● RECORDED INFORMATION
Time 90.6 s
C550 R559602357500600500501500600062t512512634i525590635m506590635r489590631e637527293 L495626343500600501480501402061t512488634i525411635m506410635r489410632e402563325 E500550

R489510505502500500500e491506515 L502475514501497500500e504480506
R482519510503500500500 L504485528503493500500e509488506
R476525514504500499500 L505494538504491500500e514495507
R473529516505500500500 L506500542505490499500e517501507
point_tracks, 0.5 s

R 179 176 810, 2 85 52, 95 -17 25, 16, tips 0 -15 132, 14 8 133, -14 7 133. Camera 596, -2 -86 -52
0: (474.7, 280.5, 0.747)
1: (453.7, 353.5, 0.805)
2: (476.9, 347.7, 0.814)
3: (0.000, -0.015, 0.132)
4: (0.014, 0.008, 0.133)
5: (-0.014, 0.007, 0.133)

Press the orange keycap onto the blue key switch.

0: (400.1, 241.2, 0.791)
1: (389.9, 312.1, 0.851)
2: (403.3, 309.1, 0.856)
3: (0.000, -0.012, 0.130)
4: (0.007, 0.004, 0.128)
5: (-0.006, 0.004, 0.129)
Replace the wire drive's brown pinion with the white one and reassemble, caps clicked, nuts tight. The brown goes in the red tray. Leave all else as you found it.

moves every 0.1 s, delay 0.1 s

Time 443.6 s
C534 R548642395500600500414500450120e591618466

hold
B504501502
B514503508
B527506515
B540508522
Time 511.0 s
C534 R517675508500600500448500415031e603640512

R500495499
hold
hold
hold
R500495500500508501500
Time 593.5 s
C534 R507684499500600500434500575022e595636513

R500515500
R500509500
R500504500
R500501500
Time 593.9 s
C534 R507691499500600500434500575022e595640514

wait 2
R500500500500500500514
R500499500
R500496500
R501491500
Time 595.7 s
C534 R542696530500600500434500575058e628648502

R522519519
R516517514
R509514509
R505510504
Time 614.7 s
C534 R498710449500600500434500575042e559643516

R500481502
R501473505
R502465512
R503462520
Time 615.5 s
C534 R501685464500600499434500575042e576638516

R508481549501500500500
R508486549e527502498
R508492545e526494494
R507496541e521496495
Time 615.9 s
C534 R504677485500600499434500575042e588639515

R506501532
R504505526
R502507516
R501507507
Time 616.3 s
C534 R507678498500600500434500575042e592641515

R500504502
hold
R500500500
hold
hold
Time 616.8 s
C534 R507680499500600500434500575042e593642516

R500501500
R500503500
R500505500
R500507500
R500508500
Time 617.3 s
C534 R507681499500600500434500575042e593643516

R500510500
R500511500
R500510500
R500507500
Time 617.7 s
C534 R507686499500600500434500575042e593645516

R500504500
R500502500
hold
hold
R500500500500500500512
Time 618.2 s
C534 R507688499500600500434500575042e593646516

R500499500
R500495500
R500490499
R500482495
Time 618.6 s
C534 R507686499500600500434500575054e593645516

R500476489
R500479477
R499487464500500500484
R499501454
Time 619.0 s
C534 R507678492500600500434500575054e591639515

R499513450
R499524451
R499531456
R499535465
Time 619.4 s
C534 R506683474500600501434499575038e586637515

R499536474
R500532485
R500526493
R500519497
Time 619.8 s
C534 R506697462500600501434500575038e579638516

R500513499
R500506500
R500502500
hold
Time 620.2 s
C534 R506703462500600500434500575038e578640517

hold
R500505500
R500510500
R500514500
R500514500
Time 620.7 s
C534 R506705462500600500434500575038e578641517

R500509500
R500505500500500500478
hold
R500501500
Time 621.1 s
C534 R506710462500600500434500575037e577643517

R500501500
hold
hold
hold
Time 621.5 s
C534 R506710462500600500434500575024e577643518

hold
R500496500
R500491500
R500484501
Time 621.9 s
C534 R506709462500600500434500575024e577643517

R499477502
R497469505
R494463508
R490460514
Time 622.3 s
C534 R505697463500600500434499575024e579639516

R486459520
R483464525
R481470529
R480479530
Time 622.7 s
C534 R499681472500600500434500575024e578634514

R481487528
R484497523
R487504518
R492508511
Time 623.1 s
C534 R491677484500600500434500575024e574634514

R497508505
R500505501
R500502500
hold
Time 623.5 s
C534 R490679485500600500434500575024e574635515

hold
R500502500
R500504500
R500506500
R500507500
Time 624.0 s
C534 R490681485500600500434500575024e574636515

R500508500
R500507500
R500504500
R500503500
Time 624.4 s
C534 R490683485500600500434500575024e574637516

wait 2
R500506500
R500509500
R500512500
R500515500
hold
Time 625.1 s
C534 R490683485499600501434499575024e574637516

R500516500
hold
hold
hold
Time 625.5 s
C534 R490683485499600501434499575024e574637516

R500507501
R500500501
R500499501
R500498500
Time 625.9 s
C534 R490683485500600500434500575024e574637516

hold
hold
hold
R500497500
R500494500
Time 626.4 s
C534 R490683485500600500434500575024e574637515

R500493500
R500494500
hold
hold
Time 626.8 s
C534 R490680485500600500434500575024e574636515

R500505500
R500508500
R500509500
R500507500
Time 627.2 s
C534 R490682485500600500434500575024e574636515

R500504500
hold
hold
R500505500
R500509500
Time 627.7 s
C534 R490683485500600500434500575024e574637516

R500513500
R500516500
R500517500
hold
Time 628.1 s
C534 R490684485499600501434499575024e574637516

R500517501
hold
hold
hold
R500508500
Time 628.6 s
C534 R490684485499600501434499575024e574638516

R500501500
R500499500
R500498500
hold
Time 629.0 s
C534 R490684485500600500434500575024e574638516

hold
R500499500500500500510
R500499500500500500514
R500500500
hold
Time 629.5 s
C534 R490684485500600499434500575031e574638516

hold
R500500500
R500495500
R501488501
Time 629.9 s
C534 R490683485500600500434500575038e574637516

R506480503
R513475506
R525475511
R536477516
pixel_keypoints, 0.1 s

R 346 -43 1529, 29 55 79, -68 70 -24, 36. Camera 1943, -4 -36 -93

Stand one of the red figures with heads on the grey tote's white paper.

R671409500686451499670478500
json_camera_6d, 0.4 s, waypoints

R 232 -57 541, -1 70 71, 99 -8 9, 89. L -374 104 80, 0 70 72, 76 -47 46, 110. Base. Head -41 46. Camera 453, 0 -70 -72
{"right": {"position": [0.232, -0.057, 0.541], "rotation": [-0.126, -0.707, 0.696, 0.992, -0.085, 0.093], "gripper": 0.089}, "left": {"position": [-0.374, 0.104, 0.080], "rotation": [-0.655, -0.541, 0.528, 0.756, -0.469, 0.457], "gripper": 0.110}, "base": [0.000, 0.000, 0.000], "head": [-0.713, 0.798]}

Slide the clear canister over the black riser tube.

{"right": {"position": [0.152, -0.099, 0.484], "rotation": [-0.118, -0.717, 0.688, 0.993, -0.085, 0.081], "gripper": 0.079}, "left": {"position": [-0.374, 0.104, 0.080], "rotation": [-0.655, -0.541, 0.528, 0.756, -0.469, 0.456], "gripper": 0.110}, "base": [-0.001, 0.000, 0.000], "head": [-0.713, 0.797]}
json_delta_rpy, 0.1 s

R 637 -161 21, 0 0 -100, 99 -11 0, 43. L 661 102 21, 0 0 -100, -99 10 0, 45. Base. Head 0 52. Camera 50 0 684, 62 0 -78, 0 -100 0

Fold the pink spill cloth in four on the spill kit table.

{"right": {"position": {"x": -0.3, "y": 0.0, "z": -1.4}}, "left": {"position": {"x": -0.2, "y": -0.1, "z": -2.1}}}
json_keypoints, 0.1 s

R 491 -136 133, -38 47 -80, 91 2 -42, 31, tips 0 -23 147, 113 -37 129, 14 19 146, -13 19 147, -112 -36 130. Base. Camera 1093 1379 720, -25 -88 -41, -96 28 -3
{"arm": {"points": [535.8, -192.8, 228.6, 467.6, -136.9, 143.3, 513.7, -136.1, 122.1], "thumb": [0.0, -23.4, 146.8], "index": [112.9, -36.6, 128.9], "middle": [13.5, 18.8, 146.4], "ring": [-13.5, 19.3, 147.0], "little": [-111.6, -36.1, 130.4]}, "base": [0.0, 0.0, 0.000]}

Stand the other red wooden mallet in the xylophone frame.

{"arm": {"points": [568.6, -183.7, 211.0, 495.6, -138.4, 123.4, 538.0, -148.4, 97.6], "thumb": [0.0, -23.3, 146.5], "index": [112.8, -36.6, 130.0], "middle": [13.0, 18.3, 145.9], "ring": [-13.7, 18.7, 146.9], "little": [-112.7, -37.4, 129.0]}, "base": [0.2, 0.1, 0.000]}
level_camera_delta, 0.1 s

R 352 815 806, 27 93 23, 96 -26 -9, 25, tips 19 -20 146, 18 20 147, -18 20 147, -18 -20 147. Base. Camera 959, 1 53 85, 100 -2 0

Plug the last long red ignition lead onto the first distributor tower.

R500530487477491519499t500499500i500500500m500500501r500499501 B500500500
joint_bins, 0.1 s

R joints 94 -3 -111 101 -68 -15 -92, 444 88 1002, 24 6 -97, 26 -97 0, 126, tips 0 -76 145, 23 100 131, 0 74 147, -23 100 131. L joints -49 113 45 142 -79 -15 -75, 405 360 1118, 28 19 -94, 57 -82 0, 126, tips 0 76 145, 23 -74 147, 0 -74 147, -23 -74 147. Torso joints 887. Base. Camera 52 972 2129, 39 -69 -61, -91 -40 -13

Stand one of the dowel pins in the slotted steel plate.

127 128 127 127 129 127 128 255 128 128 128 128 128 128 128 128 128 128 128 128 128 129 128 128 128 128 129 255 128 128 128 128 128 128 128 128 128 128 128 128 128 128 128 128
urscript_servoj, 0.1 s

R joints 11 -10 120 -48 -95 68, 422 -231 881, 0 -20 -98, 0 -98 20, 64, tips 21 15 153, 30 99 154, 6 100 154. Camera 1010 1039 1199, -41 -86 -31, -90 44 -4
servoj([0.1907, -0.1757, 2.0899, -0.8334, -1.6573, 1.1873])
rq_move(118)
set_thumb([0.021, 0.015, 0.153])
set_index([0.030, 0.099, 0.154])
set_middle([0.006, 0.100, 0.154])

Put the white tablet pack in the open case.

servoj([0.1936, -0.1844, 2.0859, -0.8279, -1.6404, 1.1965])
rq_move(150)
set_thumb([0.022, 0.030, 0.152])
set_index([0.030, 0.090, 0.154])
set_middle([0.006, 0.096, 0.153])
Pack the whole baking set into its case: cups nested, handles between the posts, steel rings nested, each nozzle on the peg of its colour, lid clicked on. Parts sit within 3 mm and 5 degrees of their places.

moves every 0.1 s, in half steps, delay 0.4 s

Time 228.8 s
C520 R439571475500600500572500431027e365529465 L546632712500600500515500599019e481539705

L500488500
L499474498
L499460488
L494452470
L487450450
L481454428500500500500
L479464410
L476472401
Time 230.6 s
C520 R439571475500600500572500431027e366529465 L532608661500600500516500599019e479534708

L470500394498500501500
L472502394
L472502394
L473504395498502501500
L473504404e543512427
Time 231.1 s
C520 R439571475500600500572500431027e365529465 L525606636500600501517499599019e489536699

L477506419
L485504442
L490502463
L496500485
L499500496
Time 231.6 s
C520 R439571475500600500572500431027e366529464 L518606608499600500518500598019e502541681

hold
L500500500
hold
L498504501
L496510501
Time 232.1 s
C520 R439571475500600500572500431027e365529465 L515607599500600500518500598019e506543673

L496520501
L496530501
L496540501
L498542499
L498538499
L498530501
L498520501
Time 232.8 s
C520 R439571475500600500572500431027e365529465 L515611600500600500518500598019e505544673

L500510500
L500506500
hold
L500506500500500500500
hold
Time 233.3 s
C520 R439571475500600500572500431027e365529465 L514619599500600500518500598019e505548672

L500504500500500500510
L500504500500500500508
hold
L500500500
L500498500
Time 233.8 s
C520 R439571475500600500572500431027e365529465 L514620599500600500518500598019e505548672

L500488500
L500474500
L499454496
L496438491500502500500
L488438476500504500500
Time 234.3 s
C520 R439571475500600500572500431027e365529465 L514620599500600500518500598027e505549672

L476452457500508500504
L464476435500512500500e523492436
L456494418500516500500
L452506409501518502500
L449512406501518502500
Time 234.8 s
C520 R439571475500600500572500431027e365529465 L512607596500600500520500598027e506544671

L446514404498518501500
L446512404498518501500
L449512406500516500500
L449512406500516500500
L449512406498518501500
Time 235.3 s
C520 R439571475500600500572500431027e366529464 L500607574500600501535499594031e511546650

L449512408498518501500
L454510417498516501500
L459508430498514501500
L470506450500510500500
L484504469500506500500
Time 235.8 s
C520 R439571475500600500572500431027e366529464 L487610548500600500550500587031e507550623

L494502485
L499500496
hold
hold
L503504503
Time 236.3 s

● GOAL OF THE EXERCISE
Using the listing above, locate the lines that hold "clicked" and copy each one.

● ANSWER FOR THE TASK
Replace the wire drive's brown pinion with the white one and reassemble, caps clicked, nuts tight. The brown goes in the red tray. Leave all else as you found it.
Pack the whole baking set into its case: cups nested, handles between the posts, steel rings nested, each nozzle on the peg of its colour, lid clicked on. Parts sit within 3 mm and 5 degrees of their places.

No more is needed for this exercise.